Sagar Gurung and Rocky Shresthra - Kathmandu Momo Station

MARCH 24, 2020 © Right Here, Right Now.

Josh - How are you doing right now?

Sagar

Super confused. I think I keep saying it feels like a movie, it doesn’t feel real right? I’m nervous. I’ve been as an entrepreneur I opened my first shop close to four years ago and we were just getting excited about Momo Shop and the Food Hall. And we were just getting done with our slow days in the winter and we were like “Okay, summer’s here let's make some Momo’s” and then this shit happens.
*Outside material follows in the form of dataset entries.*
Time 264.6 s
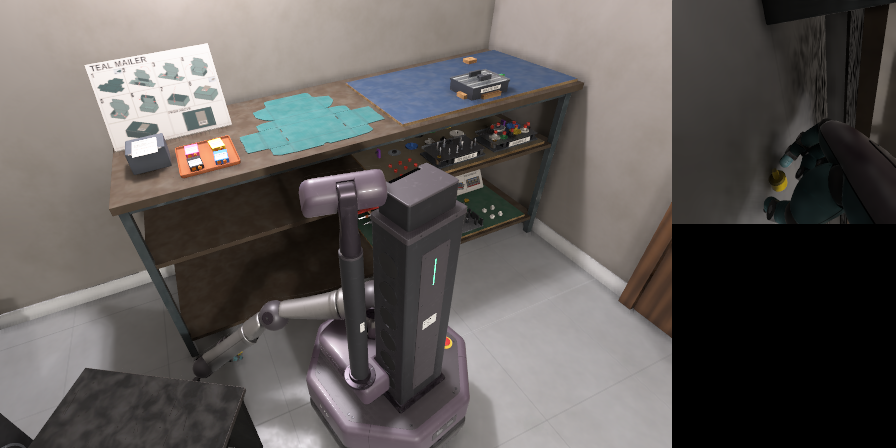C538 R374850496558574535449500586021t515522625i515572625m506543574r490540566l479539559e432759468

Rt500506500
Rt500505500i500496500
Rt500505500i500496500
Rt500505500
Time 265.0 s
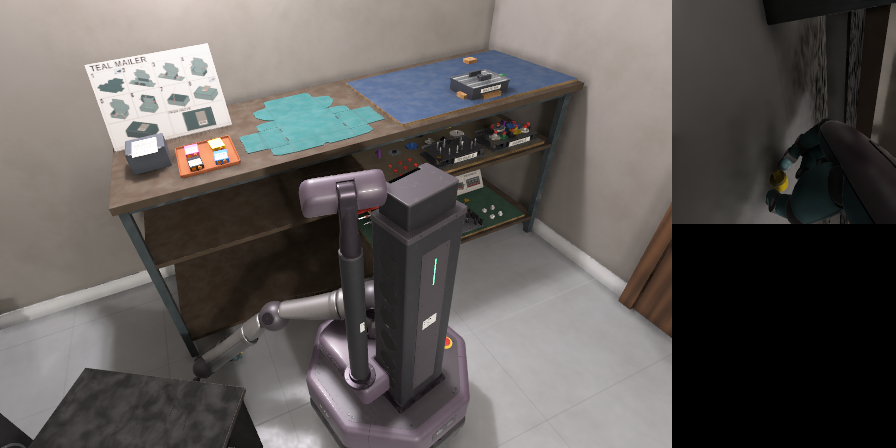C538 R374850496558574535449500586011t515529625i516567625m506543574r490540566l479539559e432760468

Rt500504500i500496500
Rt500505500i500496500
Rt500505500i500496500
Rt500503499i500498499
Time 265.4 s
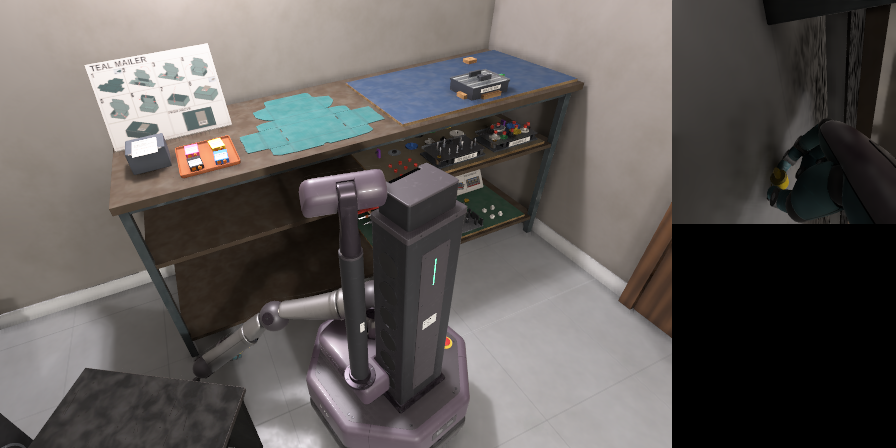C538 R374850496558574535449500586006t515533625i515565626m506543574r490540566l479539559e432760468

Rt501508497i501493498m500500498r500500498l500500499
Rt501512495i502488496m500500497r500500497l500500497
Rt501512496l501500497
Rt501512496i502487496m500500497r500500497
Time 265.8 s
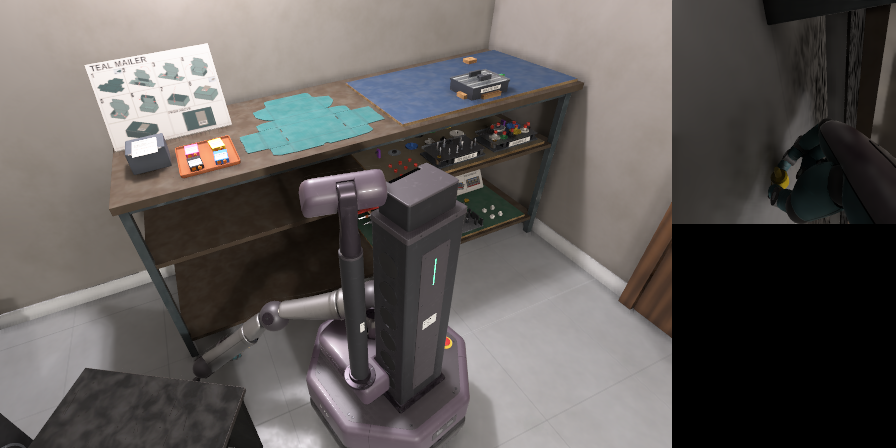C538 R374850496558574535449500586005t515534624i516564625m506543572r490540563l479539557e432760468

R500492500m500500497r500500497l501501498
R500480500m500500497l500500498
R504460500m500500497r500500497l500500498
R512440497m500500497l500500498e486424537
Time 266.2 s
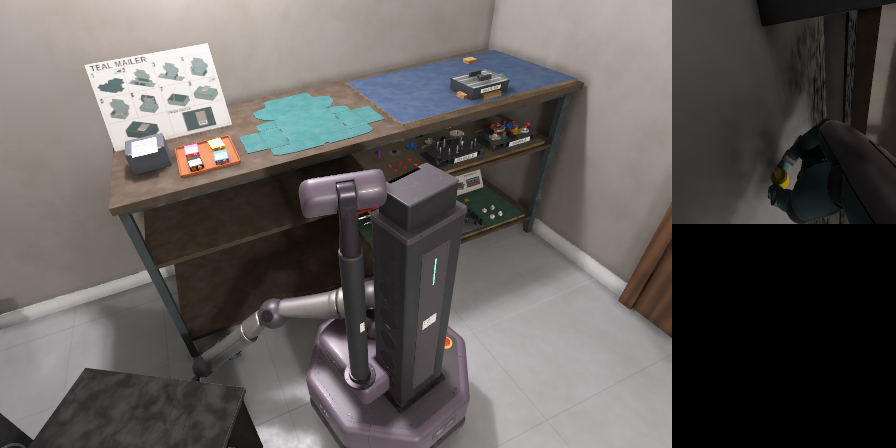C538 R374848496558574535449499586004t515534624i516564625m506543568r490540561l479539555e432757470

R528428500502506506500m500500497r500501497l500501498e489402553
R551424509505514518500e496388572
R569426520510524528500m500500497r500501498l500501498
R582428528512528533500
I don’t know, I think inwardly I’m much more panicky than how it looks outside. Outside we have a team that we need to talk to on a daily basis, I’m worried about them, I’m worried about my family, I’m worried about my three-year-old. But I’m also grateful that I have friends and partners like Rocky and Aagya. Right now it’s a little scary. I think that’s how Sagar feels right now.

Josh - How does Rocky feel right now?

Rocky

I’m really just an optimist so I think we’ll be fine. For me personally there was a little bit of, I won’t say panic, because I think in my heart I believe we will come out of this well and better than we did because it’s given us time to look at a lot of different things, look at a lot of different processes, as business goes. Personally I quit my job a month ago (Laughs) so…

Sagar

So the timing was great (Laughs)

Rocky

You know, I have accepted the fact that this has happened. It does feel like a movie, some days I just sit there…even in my wildest imagination I would not have thought that I would have to go through this. But I have accepted the fact that we’re going through it and I’m looking at the positives right? It’s given us a chance to look at our processes and it’s pushed us to do a lot of different new things, that maybe, in just being busy and focusing on what we’re doing day to day we weren’t able to do. For example our online ordering, we’ve been talking about it for months and we got it done in two days right? So something good comes of it. That’s how I feel right now, I’m optimistic that we’ll make it through these challenges.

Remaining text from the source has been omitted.